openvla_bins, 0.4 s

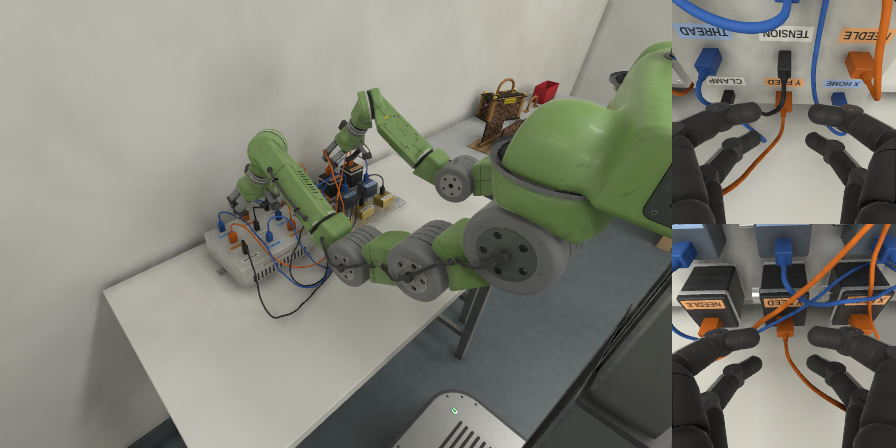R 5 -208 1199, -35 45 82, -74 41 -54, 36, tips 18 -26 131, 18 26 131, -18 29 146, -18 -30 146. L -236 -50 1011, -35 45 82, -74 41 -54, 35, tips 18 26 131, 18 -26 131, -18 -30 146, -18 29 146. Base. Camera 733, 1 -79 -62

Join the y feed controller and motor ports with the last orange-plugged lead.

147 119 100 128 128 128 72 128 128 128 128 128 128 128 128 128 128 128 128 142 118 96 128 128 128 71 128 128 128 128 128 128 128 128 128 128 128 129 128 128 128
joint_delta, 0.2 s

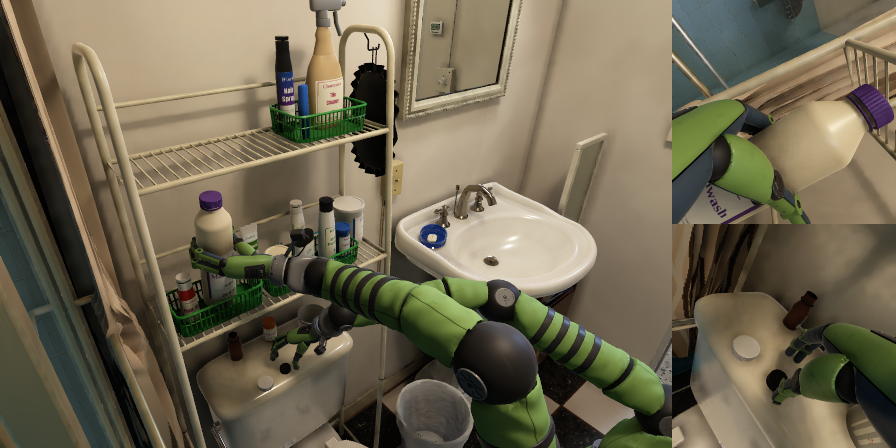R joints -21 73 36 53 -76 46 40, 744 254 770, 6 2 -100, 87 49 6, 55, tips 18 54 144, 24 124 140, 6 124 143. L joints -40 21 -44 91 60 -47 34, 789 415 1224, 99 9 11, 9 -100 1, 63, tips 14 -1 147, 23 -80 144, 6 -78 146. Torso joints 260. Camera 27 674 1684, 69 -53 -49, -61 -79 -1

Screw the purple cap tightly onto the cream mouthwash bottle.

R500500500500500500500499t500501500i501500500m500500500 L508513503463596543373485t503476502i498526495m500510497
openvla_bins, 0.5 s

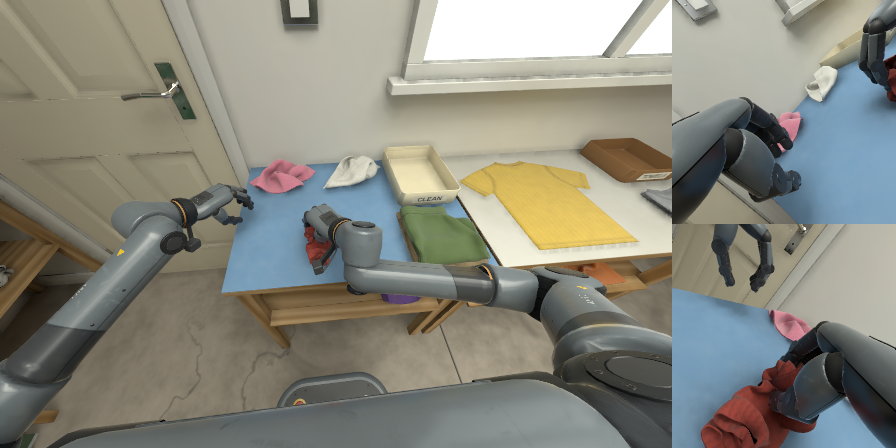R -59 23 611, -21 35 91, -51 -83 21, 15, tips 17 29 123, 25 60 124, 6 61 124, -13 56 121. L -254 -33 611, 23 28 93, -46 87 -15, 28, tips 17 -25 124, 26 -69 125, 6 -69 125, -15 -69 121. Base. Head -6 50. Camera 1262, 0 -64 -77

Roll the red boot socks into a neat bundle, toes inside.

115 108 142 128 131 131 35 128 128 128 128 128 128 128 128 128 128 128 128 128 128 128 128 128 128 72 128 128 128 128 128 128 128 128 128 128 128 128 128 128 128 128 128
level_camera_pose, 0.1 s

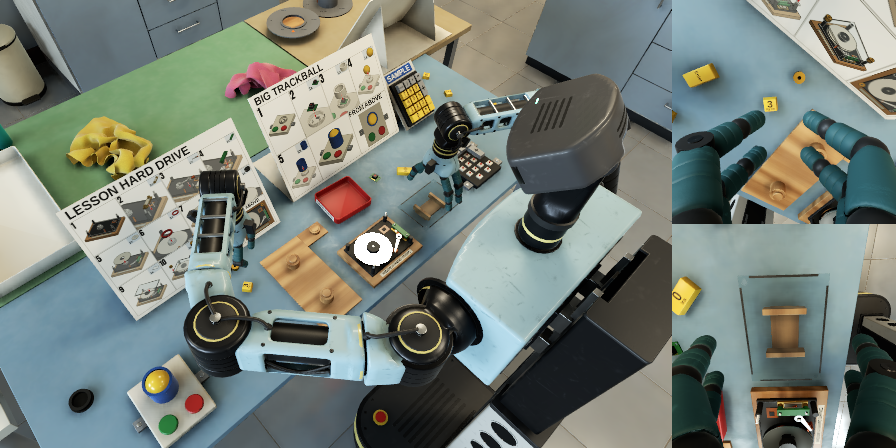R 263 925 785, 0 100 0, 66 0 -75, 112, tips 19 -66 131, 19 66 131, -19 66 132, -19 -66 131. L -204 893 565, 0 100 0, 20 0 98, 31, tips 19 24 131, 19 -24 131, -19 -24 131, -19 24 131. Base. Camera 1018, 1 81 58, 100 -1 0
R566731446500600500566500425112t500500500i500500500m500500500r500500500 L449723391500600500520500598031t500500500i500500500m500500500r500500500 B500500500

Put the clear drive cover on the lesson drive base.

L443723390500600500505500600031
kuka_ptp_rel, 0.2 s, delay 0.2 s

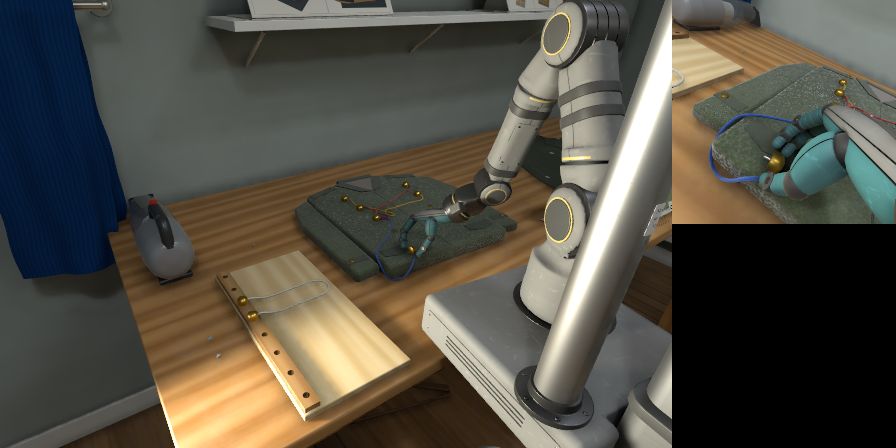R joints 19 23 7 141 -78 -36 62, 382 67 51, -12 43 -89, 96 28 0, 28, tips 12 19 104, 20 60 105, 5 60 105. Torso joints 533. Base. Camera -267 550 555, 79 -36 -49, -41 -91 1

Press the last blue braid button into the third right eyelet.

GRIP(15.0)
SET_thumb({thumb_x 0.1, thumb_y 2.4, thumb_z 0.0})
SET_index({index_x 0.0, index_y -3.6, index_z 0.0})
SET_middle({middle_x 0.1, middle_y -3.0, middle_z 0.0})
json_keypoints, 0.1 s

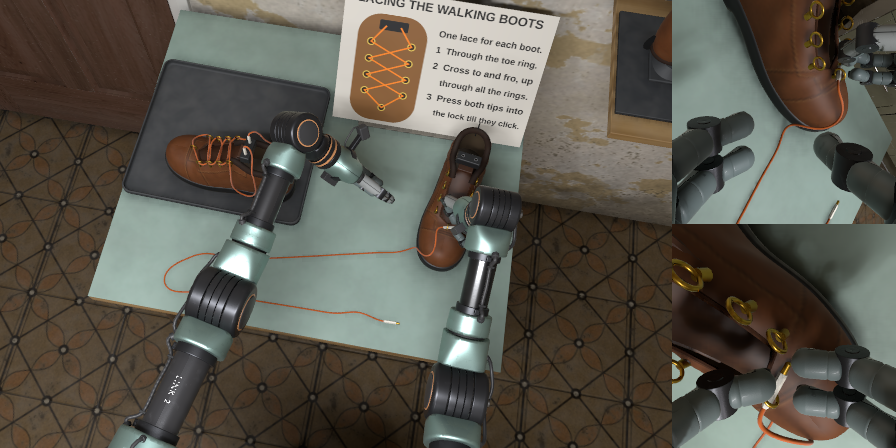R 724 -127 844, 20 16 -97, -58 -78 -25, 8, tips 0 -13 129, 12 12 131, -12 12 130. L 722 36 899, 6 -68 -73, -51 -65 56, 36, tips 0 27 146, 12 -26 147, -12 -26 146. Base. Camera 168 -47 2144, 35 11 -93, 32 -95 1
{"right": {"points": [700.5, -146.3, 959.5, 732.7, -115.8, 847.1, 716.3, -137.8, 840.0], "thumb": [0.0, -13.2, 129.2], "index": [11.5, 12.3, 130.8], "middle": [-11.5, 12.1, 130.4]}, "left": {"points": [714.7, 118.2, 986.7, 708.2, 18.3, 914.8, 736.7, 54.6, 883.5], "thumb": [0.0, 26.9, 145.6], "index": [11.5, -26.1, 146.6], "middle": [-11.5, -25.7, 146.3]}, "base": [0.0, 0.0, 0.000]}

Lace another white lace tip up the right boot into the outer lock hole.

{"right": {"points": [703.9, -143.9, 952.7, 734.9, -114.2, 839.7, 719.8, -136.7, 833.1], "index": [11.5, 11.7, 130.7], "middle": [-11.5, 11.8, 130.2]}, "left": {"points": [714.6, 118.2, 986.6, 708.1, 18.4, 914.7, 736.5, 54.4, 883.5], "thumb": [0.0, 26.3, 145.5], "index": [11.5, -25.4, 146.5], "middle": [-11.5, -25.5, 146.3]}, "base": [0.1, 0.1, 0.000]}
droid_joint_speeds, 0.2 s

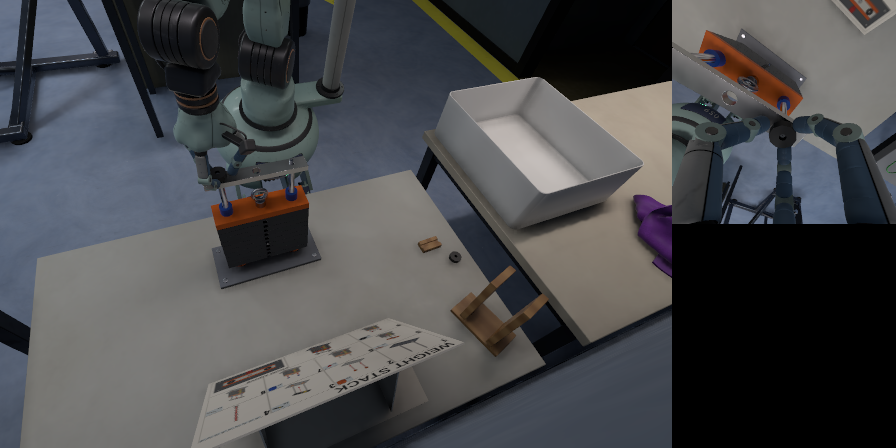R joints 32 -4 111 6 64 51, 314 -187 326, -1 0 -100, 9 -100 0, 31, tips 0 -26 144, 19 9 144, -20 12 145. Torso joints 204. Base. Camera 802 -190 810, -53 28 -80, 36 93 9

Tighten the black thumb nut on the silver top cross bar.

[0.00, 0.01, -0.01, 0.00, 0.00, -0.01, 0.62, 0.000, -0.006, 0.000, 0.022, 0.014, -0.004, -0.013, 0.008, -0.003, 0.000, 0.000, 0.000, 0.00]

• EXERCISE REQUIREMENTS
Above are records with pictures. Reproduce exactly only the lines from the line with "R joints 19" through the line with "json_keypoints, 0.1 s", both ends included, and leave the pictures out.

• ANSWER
R joints 19 23 7 141 -78 -36 62, 382 67 51, -12 43 -89, 96 28 0, 28, tips 12 19 104, 20 60 105, 5 60 105. Torso joints 533. Base. Camera -267 550 555, 79 -36 -49, -41 -91 1

Press the last blue braid button into the third right eyelet.

GRIP(15.0)
SET_thumb({thumb_x 0.1, thumb_y 2.4, thumb_z 0.0})
SET_index({index_x 0.0, index_y -3.6, index_z 0.0})
SET_middle({middle_x 0.1, middle_y -3.0, middle_z 0.0})
json_keypoints, 0.1 s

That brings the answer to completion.